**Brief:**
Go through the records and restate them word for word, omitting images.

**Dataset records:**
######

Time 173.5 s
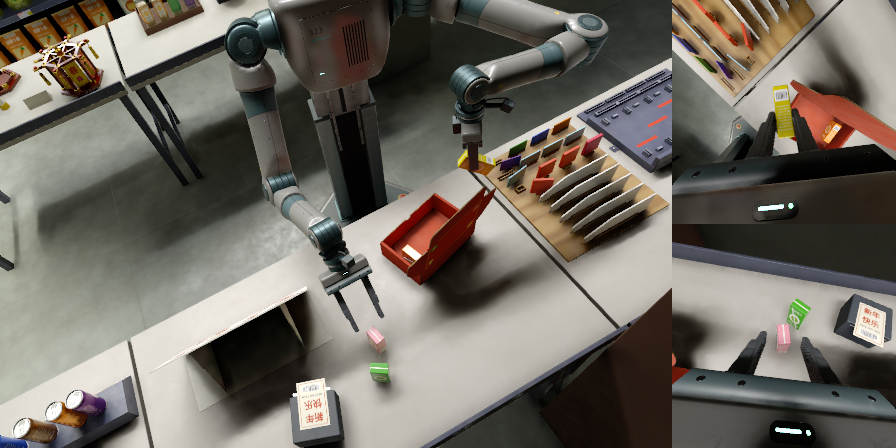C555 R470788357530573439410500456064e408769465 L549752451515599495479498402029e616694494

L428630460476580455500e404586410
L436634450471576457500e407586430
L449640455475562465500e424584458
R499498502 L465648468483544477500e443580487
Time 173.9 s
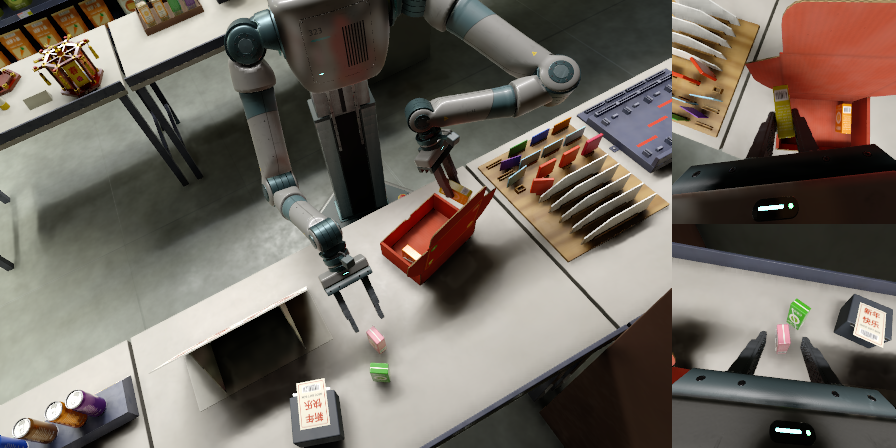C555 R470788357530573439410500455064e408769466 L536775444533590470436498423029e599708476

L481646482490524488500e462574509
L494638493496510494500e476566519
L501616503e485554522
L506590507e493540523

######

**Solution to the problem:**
Time 173.5 s
C555 R470788357530573439410500456064e408769465 L549752451515599495479498402029e616694494

L428630460476580455500e404586410
L436634450471576457500e407586430
L449640455475562465500e424584458
R499498502 L465648468483544477500e443580487
Time 173.9 s
C555 R470788357530573439410500455064e408769466 L536775444533590470436498423029e599708476

L481646482490524488500e462574509
L494638493496510494500e476566519
L501616503e485554522
L506590507e493540523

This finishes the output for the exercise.